The financial bailout is just a first step for the economy
Economy needs more than the $700 billion “rescue package”
By Tom Stundza -- Purchasing, 9/26/2008 2:16:00 PM
Even if the $700 billion financial rescue package finally passes Congress during this weekend or next week, it will only be the first step to salvage the economy, says Eugenio J. Alemán, senior economist at Wells Fargo Economics in Minneapolis. “This package doesn’t include the recapitalization of banks, something that will take some time and without which economic growth will remain impaired,” he tells clients. “Very few financial institutions are lending today and the reason is that losses have left them in a very delicate capital position.”

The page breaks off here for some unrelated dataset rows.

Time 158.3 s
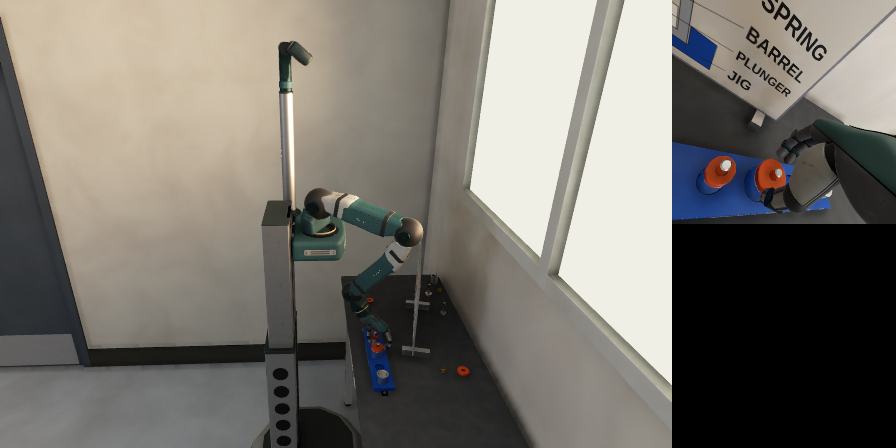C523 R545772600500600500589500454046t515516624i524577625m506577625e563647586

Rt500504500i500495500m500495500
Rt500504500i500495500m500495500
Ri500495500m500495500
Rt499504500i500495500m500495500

Along the same lines, the latest government report on new orders for durable goods came in below expectations and the declines were broad based across most sectors--“reflecting weakening demand at home and abroad in addition to the tightening of credit standards for commercial and industrial loans,” says Kevin Swift, chief economist for the American Chemistry Council in Arlington, Va.
Swift says that housing inventories must be worked off before a recovery in residential construction sector (and subsequent commercial construction) can materialize. “Of course, recent turmoil in credit markets will make it even more difficult to obtain the mortgages required to finance such real estate transactions,” he says. “This suggests the housing market may weaken further in the short term.”